Time: 10-15 minutes Difficulty: Beginner
What You'll Learn¶
- Understand Hector's MCP document parsing feature
- Set up Docling using Docker
- Configure Hector to use Docling for document parsing
- Parse complex documents (PDFs, DOCX, PPTX, XLSX, HTML)
Hector's MCP Document Parsing¶
Hector's document stores support MCP-based document parsing, allowing you to use any MCP-compliant service to parse documents during indexing.
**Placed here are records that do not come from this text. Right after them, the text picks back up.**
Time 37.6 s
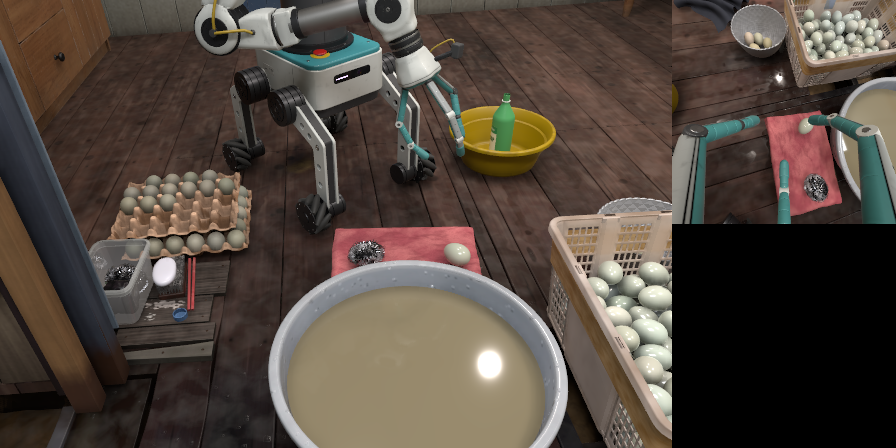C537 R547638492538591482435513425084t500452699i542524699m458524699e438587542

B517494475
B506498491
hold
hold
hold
This is configured via the mcp_parsers option in your document store configuration.
Key benefits:
- Pluggable architecture - Use any MCP service that can parse documents
- Format flexibility - Support formats beyond Hector's native parsers
- Quality improvements - Better parsing for complex layouts, tables, OCR
- Fallback chains - Configure multiple parsers with priority ordering
This tutorial uses Docling as an example, but the same pattern applies to any MCP-based parser.
Why Docling?¶
Docling is a popular choice for MCP document parsing because it handles:
- Complex layouts - Tables, multi-column layouts, headers/footers
- Multiple formats - PDF, DOCX, PPTX, XLSX, HTML, and more
- Structured extraction - Preserves document structure and metadata
- High accuracy - Better than basic text extraction
Perfect for RAG systems where document quality directly impacts search results.
Docker Setup¶
You can run Docling's MCP server in Docker using the docling-serve image.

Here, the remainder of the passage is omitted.